• Como você se tornou garçom?
Comecei lavando copos no restaurante Caixeiral. Era um sábado, dia de muito movimentado, e faltou um garçom. Então me colocaram para atender o pessoal. Isso foi em 67, tinha uns 20 anos na época. Me lembro que esse restaurante tinha muito movimento. O pessoal saia do cinema mais cedo para pegar um lugar lá.
• Dizem que você se tornou muito conhecido por ser garçom. É verdade?
Sim, muitos nas ruas me abanam e me conhecem. Me lembro de uma Festa da Uva que fui em Caxias do Sul. Um homem ficou me olhando e veio na mesa. Havia ajudado ele um dia quando estava com o pneu furado e ele veio me agradecer. As pessoas guardam essas gentilezas.
• Você lida com um público amplo. Qual o segredo para atender todos os clientes bem?
Importante é ser educado com as pessoas. Se não tiver um modo de agir adequado, não se vai a lugar nenhum.
• Tem outras dicas para alguém que pensa em ser garçom?
O garçom não é apenas a pessoa que leva as bebidas. Se eu atendo uma mesa, eu olho se falta alguma coisa, se a pessoa se esqueceu de um talher ou um guardanapo, por exemplo. O garçom precisa ver a necessidade do cliente.
• Você costuma ganhar muita gorjeta?
Na época do Caixeiral, quando comecei a trabalhar, eu vivia só da gorjeta. Claro, hoje com a condição do Brasil, é difícil o cliente ter essa condição. Hoje até se dá gorjeta, mas não é tanto quanto no passado.
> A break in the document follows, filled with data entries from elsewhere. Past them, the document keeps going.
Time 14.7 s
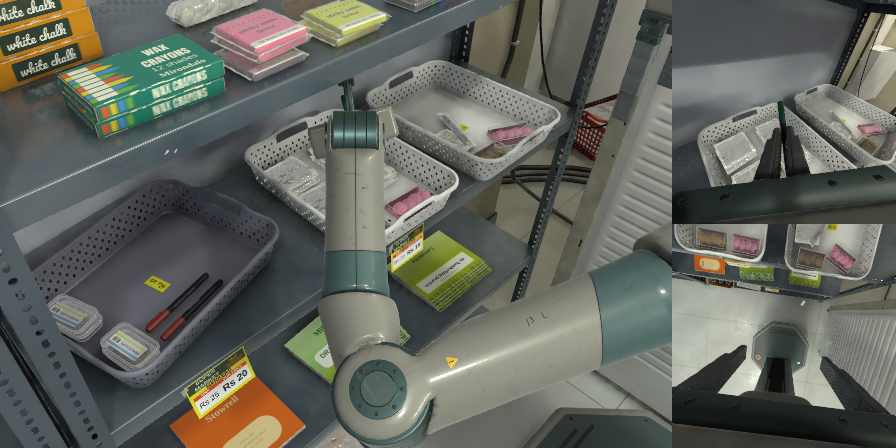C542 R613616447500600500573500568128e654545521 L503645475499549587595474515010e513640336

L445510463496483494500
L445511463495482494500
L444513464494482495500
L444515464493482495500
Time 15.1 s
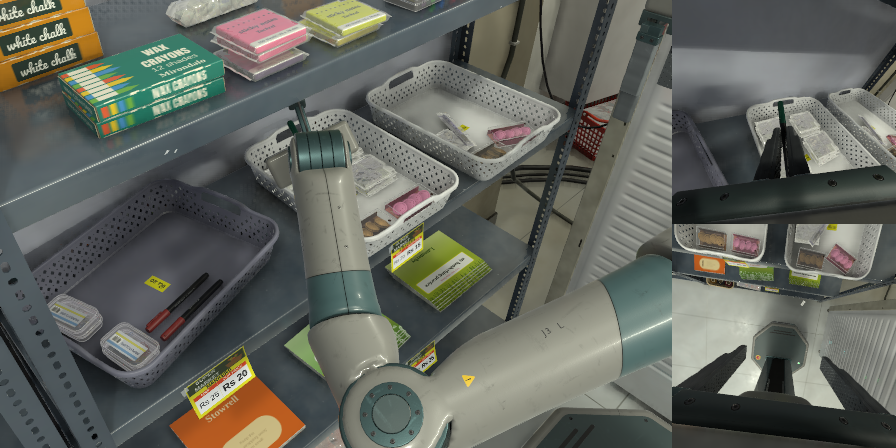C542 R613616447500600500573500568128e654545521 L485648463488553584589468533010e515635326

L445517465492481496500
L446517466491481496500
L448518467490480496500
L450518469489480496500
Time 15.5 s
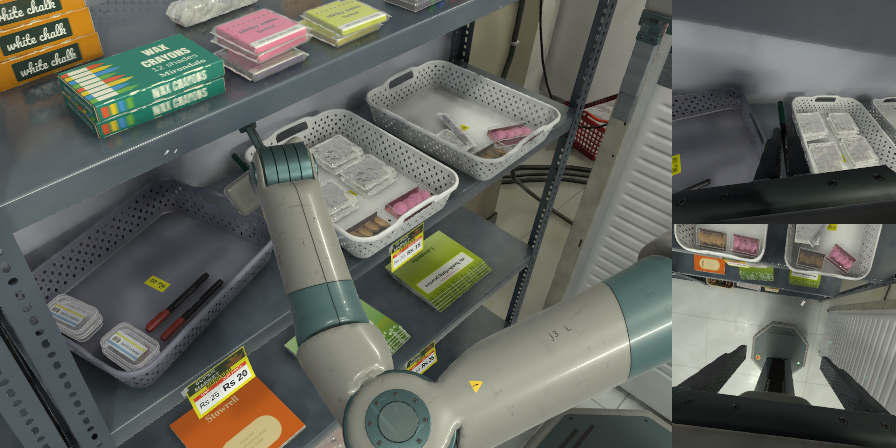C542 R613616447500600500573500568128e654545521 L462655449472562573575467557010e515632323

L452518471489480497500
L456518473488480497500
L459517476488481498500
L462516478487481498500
• Qual o valor mais alto que ganhou?
A maior que recebi foi no ano passado. Um rapaz de Passo Fundo me deu R$ 120 com notas enroladas. Ele estava acompanhado por uma mulher e os almoços devem ter custado cerca de R$ 80.
• Você passou por alguma situação constrangedora na profissão?
Aconteceram alguns casos de racismo comigo. Um deles foi em uma churrascaria. Antes das carnes, o cliente era servido com um prato de sopa. Uma criança não queria tomar a sopa e a mãe dela, sem me ver, disse que se a criança não limparia o prato, ia mandar o ‘nego lhe pegar’. Teve outro caso de uma médica de Porto Alegre. Atendi ela numa boa e antes de ir embora ela pediu para falar com o gerente. Disse para ele que foi muito bem atendida por mim, mas que não suportava negros e da próxima vez queria ser atendida por outra pessoa. O gerente disse que eu era o melhor garçom da casa e provavelmente atenderia ela novamente.
• O que você sentiu nesses momentos?
No momento, a gente fica um pouco assim… mas a vida continua. Graças a Deus isso não me atingiu e consegui superar rapidamente.
• Teve algum fato curioso que presenciou?
Faz uns dez anos, atendi um casal que estava conversando numa boa. Eles pediram uma champanhe. O homem era meu conhecido e, no fim, me chamou para dizer que a champanhe era para comemorar a separação. Na hora fiquei sem saber o que fazer. Só disse: ‘se não der certo, não adianta continuar’.
• O que representa ser garçom?
Pra mim é tudo. Eu vivi minha vida trabalhando como garçom. Não fiquei rico, mas ganhei muitas amizades. Isso é o mais gratificante.